Bandra is a Portuguese-Catholic coastal suburb, just north of Bombay. My mother, Rose Ursula Gonsalves was born there, the daughter of Santiago (who originally emigrated from Oporto, Portugal) and Luiza Mariana, probably of Indian extraction. I have told of the coming together and marriage of Rose Ursula and Alois Friedl, in this rather poignant story.
Santiago and Luiza Mariana had a second child, my uncle Chrysostom (Cryjos to us). He was the general manager of the Army and Navy Stores in Bombay. Cryjos and his wife Jessy did not have children, and I became ersatz, spending many a weekend at their house.
I was hideously spoiled by Jessy. She’d get up at the crack of dawn, walk across to the harbour, accost the fishermen who had just come in, and insist on picking out the juiciest lobsters, crabs, mussels and fish from their catch. These she brought home, and spent the morning preparing the most delicious seafood lunches and dinners I have ever eaten. Everything very hot and spicy, reinforcing my love for this cuisine.
The coastal road in Bandra follows a rocky sea-front, where kids would gather all kinds of shells and mussels. There were also large crabs running around, but they could retreat into rock crevices and were much too fast to catch. Until I was given a Diana airgun, that is. From then on I became a local hero: I could hit them from some distance, and my friends could run over to collect them. They were delicious!
At some stage it became time for proper schooling. I was registered in an upper-class European school, Campion High, run by Jesuits. The teachers were mainly from abroad, the facilities in a high-rise building were luxurious. School fees were high, but you received, in general, a first-class education. I was, for instance, deeply influence by my English teacher Mrs Grant, who instilled in me a lifelong love for reading, literature and poetry.

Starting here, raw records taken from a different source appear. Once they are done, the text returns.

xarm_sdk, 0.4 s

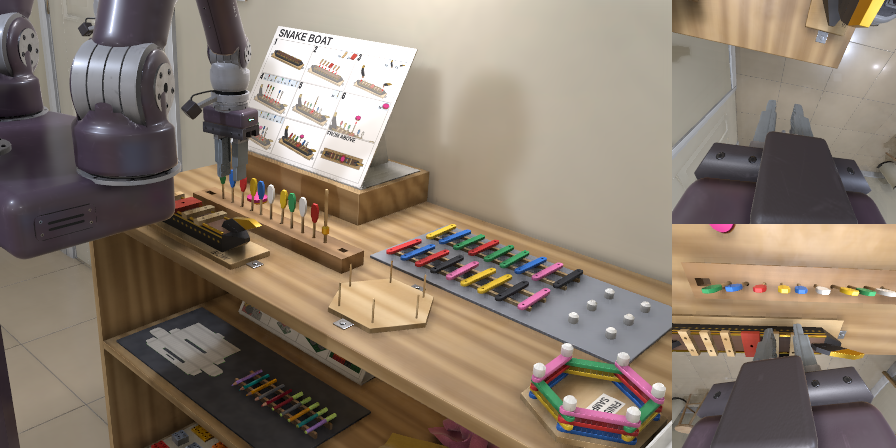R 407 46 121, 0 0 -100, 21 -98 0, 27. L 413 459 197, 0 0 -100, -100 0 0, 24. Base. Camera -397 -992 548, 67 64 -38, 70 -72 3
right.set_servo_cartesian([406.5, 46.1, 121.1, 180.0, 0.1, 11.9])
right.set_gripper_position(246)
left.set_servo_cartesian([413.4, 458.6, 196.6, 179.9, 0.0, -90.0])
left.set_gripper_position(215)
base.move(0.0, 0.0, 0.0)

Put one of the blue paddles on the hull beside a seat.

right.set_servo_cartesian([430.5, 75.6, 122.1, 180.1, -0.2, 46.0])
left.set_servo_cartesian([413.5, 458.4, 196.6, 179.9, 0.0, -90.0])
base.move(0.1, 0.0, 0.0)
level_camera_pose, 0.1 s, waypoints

Campion School was named after the 16th century Catholic Jesuit priest Edmund Campion, who was one of the Forty Martyrs of England and Wales. We celebrated his feast every 1st of December, usually with a Boy Scout rally in the hill stations around Bombay. The school principal, Spanish Jesuit Fr. E. F. More, led us in the Grand Howl of the Cub Scouts.
Baden-Powell’s illustration in The Wolf Cub’s Handbook (1916) shows how a Wolf Cub’s posture imitates a wolf at the Grand Howl. We all squatted in a circle around Father Mores and chanted: “Ah-kay-la, we’ll do our best! Dyb, dyb, dyb! We’ll dob-dob-dob!” It’s for “do your best” and “do our best”. Akela is the leader of the wolf pack in Rudyard Kipling’s Jungle Book.
My class mates in Campion were from England, Germany, France, Italy, Spain… My best friend was Johnny Vasica, son of the Czechoslovakian CEO of the BATA shoe company. They had a beautiful flat on the ocean-front Marine Drive. I spent many fun afternoons there, and Johnny often came to our place in Colaba for breakfast before school in the morning.
At the age of 12 I moved to a different school and had no more contact with Johnny. He recently found me, and we chatted in Skype. It was a reunion after sixty-five years! Surely that must be a record-breaking event.
Johnny now lives in the USA. I am in constant touch with him.